= Rosalys Hall =

American children's author (1914–2006)

Rosalys Haskell Hall (March 27, 1914 – April 17, 2006) was an American author of children's books.

Hall was seven times descended from Roger Williams and the great-grand niece of Maud Howe Elliott. She attended Ecole Sevigne, in Paris, France, New Jersey College for Women, and Ethical Culture Norman Training School.

Hall was a seller of children's books in New York at Doubleday Bookshop, from 1938-1944; and at Longman's, Green & Co. (now merged with David McKay Co., Inc., under McKay name) she worked as editor in Children's Book Department beginning in 1944. She was the fourth generation to write books beginning with Julia Ward Howe, author of "The Battle Hymn of the Republic". She was the published author of seventeen children's books.
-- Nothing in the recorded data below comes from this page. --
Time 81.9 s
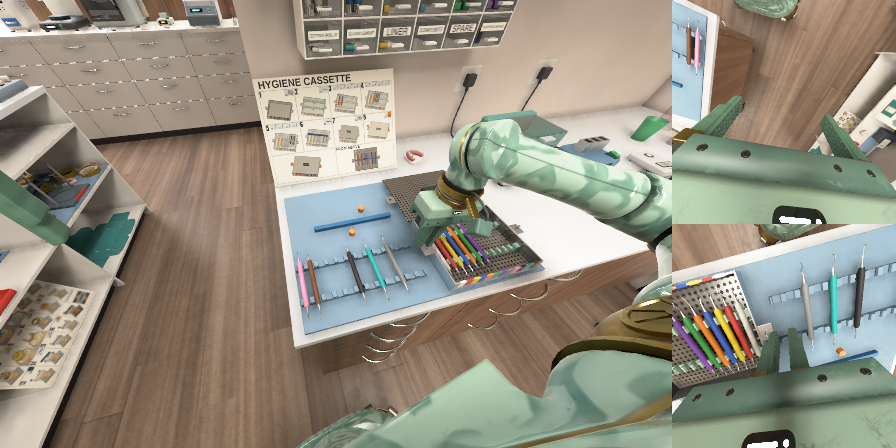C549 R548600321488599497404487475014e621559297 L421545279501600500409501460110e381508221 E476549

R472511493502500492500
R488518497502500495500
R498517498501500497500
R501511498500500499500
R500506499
Several of her books were illustrated by Kurt Werth.

== Books ==

- No Ducks For Dinner; story by Rosalys Hall; Pictures by Kurt Werth. 1953. Oxford Univ. Press.
- The three beggar kings. by Rosalys Haskell Hall; Kurt Werth. Publisher: New York, Random House [1974]
- A bone for Jonesy by Rosalys Haskell Hall; Publisher: Newport, R.I. : Privately printed, 2004.
- The bright and shining breadboard, by Rosalys Haskell Hall; Kurt Werth. Publisher: New York, Lothrop, Lee & Shepard [1969]
- Miranda's dragon, by Rosalys Haskell Hall; Kurt Werth. Publisher: New York, McGraw-Hill [1968]
- Saint Nicholas by Rosalys Haskell Hall; Ilse Buchert Nesbitt; Publisher: Newport, R.I. : printed at the Third & Elm Press, 1980.
- Animal hide and seek, by Julia Ward Howe Hall; Rosalys Haskell Hall; Publisher: New York, Lothrop, Lee & Shepard, 1958.
- Seven for Saint Nicholas. by Rosalys Haskell Hall; Publisher: Philadelphia, Lippincott [1958]
- The merry miller by Rosalys Haskell Hall; Publisher: New York Oxford University Press 1952.
- Young fancy. by Rosalys Haskell Hall; Publisher: New York, Longmans, Green, 1960.